- Born: Johan Didrik Schlömer Beichmann 30 May 1886 Kristiania, Norway
- Died: 10 February 1966 (aged 79) Oslo
- Occupations: military officer, journalist and businessman
- Parent(s): Frederik Beichmann Edle Hartmann
- Awards: Norwegian: War Medal Defence Medal 1940–1945 Haakon VII 70th Anniversary Medal Danish: Order of the Dannebrog British: Knight Commander of the Order of the British Empire

= Johan Beichmann =

Norwegian military officer, journalist and businessman

Johan Didrik Schlömer Beichmann KBE (30 May 1886 - 10 February 1966) was a Norwegian military officer, journalist and businessman.
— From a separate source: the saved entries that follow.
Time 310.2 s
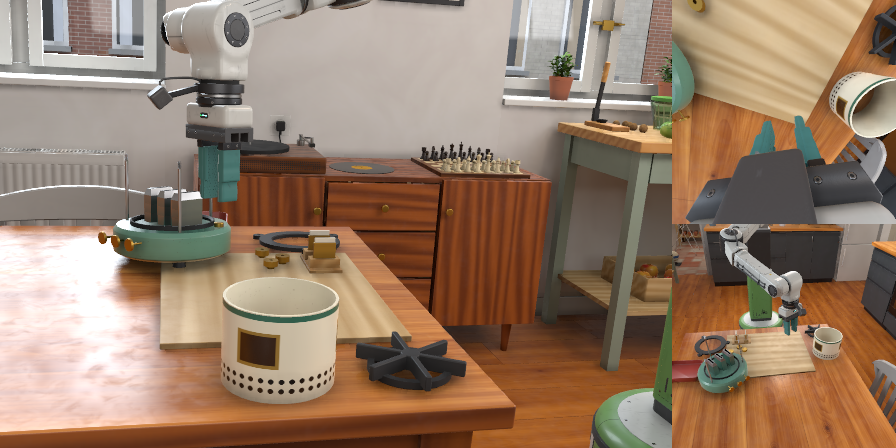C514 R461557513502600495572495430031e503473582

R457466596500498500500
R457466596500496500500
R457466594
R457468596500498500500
A resistance pioneer during the German occupation of Norway, he fled to London and eventually served as head commander of the Norwegian Army-in-exile.

==Personal life==
Beichmann was born in Kristiania, the son of judge and civil servant Frederik Beichmann, and writer Edle Hartmann. He was married three times, first to Eva Jacobsen, second to Mona Smith, and third time to Anne Sophie Amalie Troughton.

==Career==
Beichmann graduated as military officer from the Norwegian Military Academy in 1907. He studied electrical engineering at the Technische Universität Darmstadt (1908–1908), and graduated from the Norwegian Military College in 1911.
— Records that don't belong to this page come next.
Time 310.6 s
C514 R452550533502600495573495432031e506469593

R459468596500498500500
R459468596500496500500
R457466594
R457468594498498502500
He worked as journalist for the newspaper Tidens Tegn from 1911 to 1912. From 1912 to 1917 he headed Infantry Regiment 16, and was also periodically assigned as topographer for the Norwegian Mapping and Cadastre Authority. From 1918 to 1923 he was again journalist for Tidens Tegn, and eventually manager for the newspaper from 1923 to 1933.

He was promoted major in 1933, and in 1934 to lieutenant colonel and commander of the Alta Battalion.

Beichmann was a resistance pioneer during the German occupation of Norway. In 1941 he was in command of local so-called "fighting groups", which eventually developed to become part of the resistance organization Milorg. He had to flee from Norway in the autumn of 1941, and eventually reached London. From 1942 to 1945 he served as head of the Norwegian Hærens overkommando in London, with the rank of major general.

His war decorations include the Norwegian War Medal, Defence Medal 1940–1945, and Haakon VII 70th Anniversary Medal, and he was decorated Knight Commander of the Order of the British Empire.

He died in Oslo on 10 February 1966.